7. Implications and Future Directions¶
- Field impact
-
Demonstrates that hybrid SSM–Transformer–MoE models can deliver 256K practical contexts with low KV memory and strong throughput on widely available 8×80GB GPU nodes. This shifts the feasibility frontier for long-context applications from research demos to deployable systems.
-
Practical applications
- Long-document QA and analysis (contracts, legislation, technical manuals).
- Codebase understanding (large repositories), log analysis, and multi‑file reasoning.
- Enterprise assistants needing tool use (supported by strong BFCL scores) and long‑memory sessions.
-
Scalable serving on A100‑class hardware using ExpertsInt8, not only H100.
-
Research directions
- Hybrid design exploration:
- Optimize attention:Mamba ratios per depth and per domain; study dynamic scheduling of attention layers.
- Revisit Mamba‑2 in hybrid settings at larger scales or with altered state sizes to probe the Figure 1 finding.
- Quantization advances:
- Extend ExpertsInt8 to attention projections and non‑MoE layers where beneficial; publish accuracy parity studies across many tasks.
- Combine with activation-aware quantization to further cut memory without precision loss.
- Training for long context:
- Systematic recipes for mid‑training/post‑training data that retain long‑range skills without hurting general quality.
- More naturalistic long‑context benchmarks beyond RULER and ∞BENCH (e.g., multi‑document reasoning with citations).
- Safety and alignment:
- The paper outlines OECD‑aligned behavioral tenets (Section 7); making the 60‑tenet set public and measurable can foster comparable safety evaluations.
- Efficient multi‑tenant serving:
- Characterize throughput/latency under mixed sequence length and large batch sizes; study scheduling with MoE load balancing and paged KV caches.
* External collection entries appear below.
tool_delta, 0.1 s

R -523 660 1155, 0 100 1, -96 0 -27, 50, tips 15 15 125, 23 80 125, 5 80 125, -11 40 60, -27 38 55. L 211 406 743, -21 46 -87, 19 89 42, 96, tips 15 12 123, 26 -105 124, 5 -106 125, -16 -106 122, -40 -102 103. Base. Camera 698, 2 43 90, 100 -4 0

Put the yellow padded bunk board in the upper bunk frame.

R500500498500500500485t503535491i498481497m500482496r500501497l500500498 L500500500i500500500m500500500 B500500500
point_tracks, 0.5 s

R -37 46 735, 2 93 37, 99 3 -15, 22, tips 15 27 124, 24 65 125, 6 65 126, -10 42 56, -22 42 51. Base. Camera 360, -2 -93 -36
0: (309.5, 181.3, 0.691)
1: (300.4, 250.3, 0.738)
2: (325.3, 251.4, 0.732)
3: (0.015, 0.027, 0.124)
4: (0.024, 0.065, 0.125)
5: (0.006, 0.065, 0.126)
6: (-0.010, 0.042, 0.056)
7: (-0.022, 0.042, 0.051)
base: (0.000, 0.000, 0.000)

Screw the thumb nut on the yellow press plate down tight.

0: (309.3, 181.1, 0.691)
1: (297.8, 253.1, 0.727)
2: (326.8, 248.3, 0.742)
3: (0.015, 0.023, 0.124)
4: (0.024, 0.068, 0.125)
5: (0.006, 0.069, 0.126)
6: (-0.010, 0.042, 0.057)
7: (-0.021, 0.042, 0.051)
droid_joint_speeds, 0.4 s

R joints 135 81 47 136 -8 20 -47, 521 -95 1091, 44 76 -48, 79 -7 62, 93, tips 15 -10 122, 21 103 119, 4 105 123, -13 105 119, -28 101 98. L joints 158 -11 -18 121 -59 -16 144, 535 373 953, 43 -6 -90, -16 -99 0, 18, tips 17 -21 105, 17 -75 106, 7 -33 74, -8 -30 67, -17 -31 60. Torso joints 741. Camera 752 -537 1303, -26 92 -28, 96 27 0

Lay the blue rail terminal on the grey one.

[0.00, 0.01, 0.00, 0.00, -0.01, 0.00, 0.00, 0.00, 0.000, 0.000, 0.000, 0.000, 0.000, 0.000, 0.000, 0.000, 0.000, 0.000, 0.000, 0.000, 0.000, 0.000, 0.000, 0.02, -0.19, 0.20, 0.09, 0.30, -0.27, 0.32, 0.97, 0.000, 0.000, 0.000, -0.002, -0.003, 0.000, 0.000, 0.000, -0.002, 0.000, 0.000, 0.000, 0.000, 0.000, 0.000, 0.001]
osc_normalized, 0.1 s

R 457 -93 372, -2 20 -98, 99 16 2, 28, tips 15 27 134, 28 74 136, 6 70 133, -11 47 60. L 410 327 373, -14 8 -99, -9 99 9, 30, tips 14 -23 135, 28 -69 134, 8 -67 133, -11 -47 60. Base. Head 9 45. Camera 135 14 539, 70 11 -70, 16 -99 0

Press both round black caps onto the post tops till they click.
Bottom line: Sections 2–4 and Tables 1, 4, 5, alongside Figures 2–4, make a compelling case that the Jamba hybrid plus ExpertsInt8 achieves a rare combination—very long effective context (256K), low memory, and solid quality—on affordable hardware. The main innovations are engineering and systems‑oriented, with credible measurements, and they open a practical path to long‑context LLM deployments.